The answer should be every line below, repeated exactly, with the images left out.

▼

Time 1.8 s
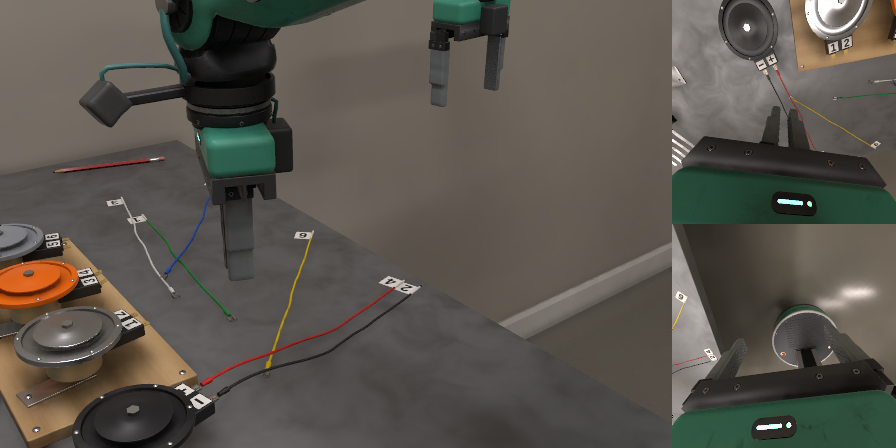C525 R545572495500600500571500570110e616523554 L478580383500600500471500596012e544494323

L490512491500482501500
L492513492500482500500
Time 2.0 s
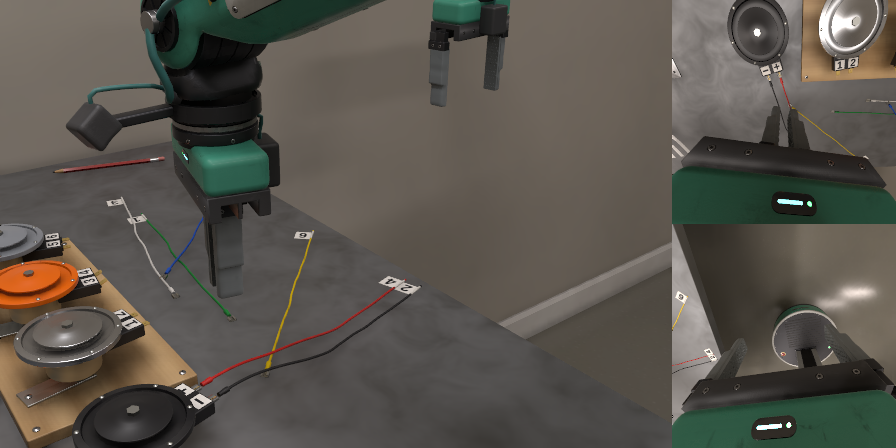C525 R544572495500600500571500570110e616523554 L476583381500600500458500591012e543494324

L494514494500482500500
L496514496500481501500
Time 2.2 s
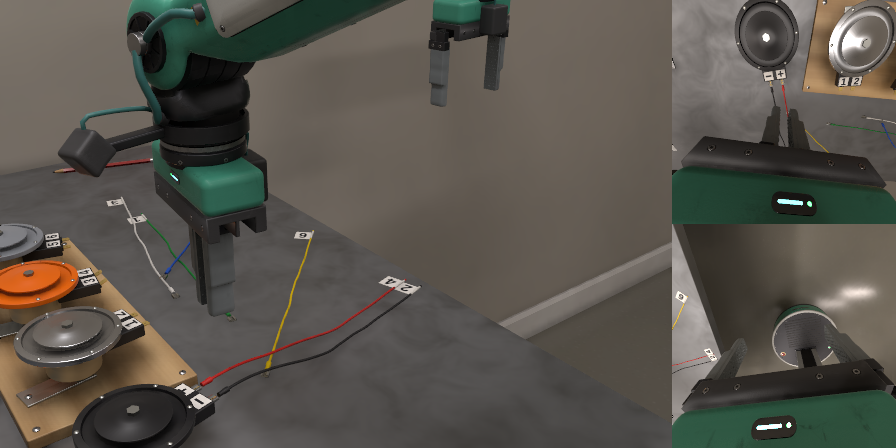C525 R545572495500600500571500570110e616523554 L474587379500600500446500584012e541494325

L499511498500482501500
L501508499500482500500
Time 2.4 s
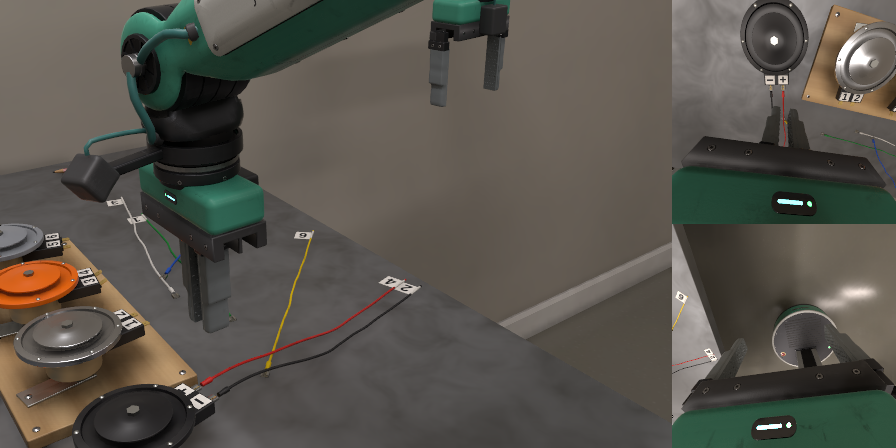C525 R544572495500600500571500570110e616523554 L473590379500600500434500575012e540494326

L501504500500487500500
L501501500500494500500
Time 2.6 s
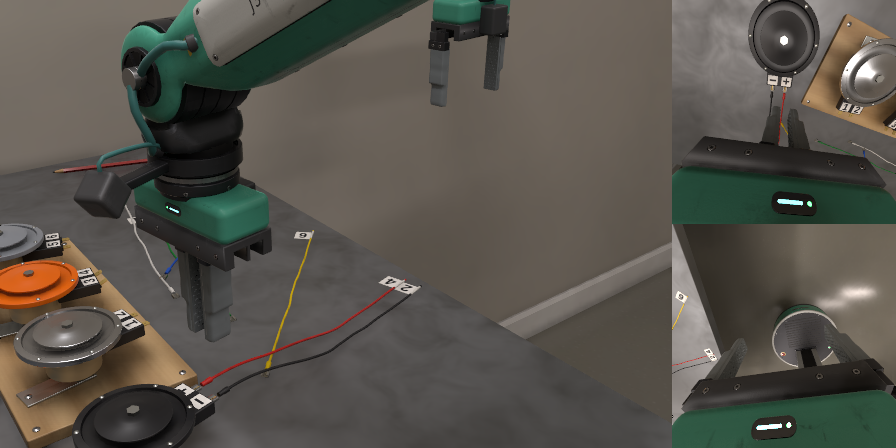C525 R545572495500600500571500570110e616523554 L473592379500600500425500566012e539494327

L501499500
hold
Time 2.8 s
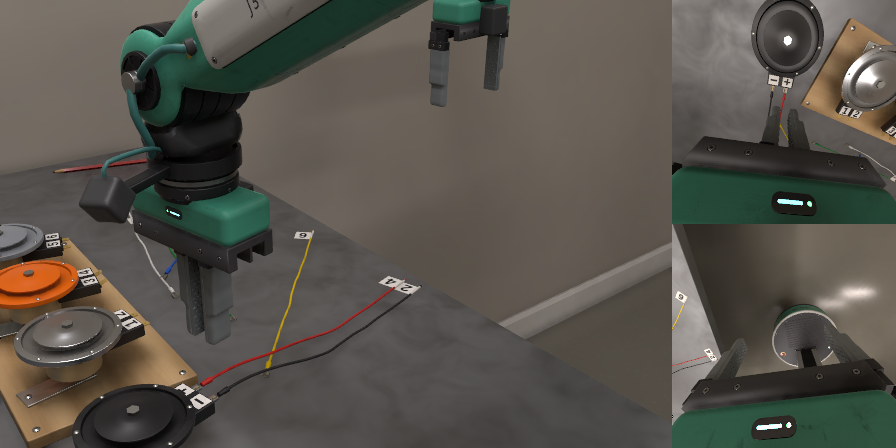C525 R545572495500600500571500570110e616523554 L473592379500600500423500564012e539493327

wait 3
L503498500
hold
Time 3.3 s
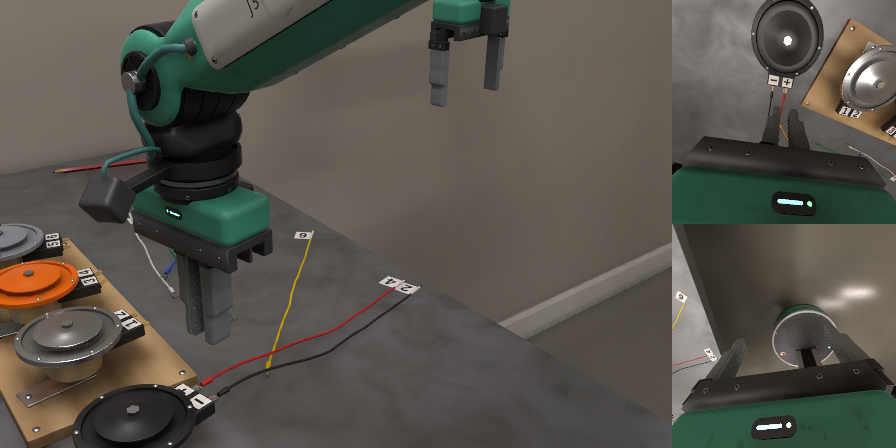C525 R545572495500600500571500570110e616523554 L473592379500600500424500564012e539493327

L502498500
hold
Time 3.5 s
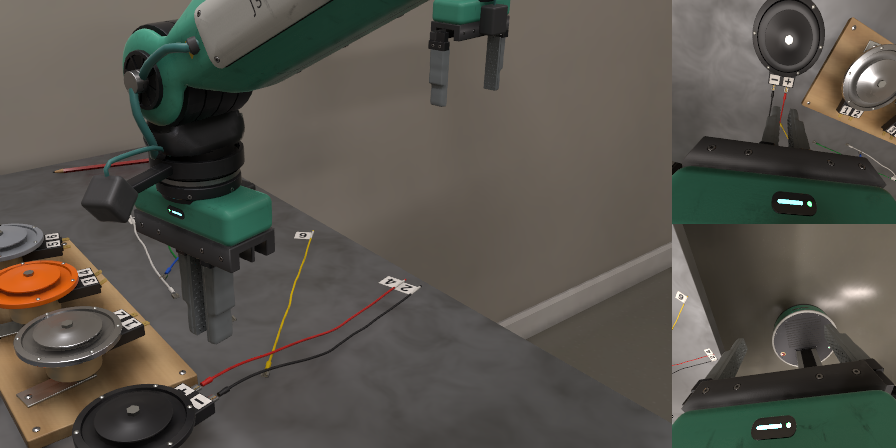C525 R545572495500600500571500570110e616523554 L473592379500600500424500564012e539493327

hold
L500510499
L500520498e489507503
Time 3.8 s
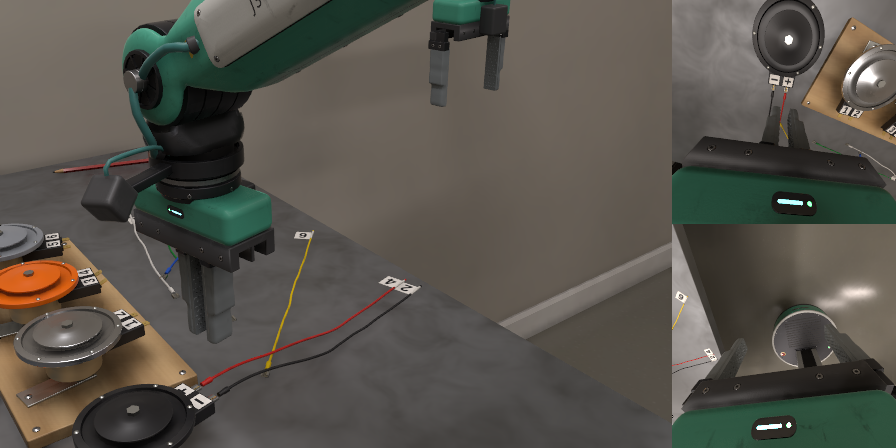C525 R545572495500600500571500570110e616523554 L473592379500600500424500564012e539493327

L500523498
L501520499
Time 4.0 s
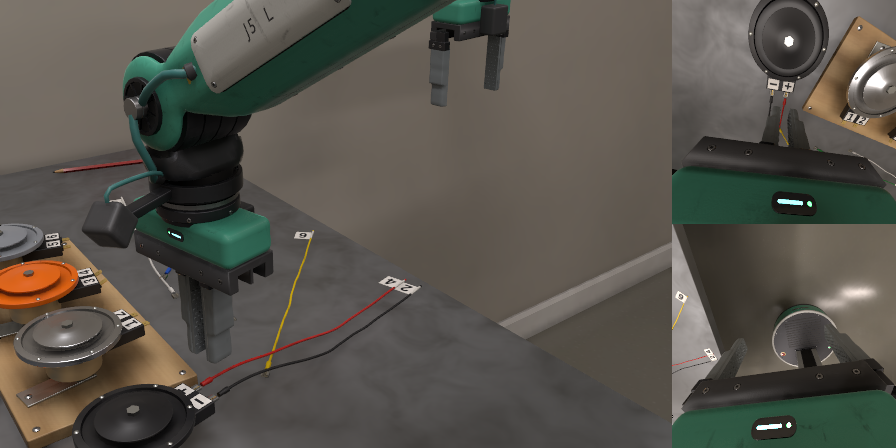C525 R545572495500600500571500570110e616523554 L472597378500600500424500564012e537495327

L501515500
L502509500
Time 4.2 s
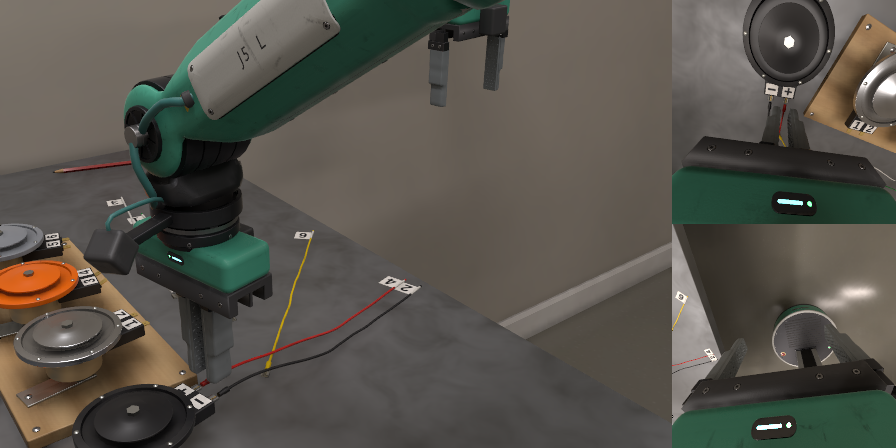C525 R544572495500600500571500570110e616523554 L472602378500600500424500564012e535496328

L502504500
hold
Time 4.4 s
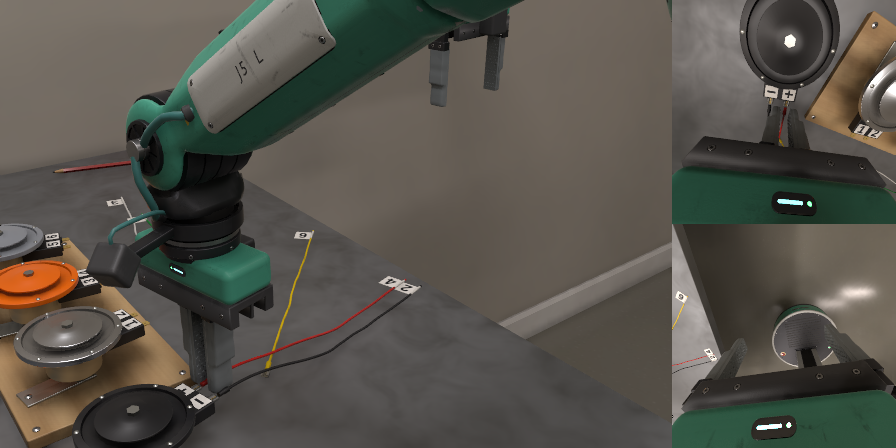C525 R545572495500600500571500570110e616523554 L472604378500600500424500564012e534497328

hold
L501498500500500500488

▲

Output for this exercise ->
Time 1.8 s
C525 R545572495500600500571500570110e616523554 L478580383500600500471500596012e544494323

L490512491500482501500
L492513492500482500500
Time 2.0 s
C525 R544572495500600500571500570110e616523554 L476583381500600500458500591012e543494324

L494514494500482500500
L496514496500481501500
Time 2.2 s
C525 R545572495500600500571500570110e616523554 L474587379500600500446500584012e541494325

L499511498500482501500
L501508499500482500500
Time 2.4 s
C525 R544572495500600500571500570110e616523554 L473590379500600500434500575012e540494326

L501504500500487500500
L501501500500494500500
Time 2.6 s
C525 R545572495500600500571500570110e616523554 L473592379500600500425500566012e539494327

L501499500
hold
Time 2.8 s
C525 R545572495500600500571500570110e616523554 L473592379500600500423500564012e539493327

wait 3
L503498500
hold
Time 3.3 s
C525 R545572495500600500571500570110e616523554 L473592379500600500424500564012e539493327

L502498500
hold
Time 3.5 s
C525 R545572495500600500571500570110e616523554 L473592379500600500424500564012e539493327

hold
L500510499
L500520498e489507503
Time 3.8 s
C525 R545572495500600500571500570110e616523554 L473592379500600500424500564012e539493327

L500523498
L501520499
Time 4.0 s
C525 R545572495500600500571500570110e616523554 L472597378500600500424500564012e537495327

L501515500
L502509500
Time 4.2 s
C525 R544572495500600500571500570110e616523554 L472602378500600500424500564012e535496328

L502504500
hold
Time 4.4 s
C525 R545572495500600500571500570110e616523554 L472604378500600500424500564012e534497328

hold
L501498500500500500488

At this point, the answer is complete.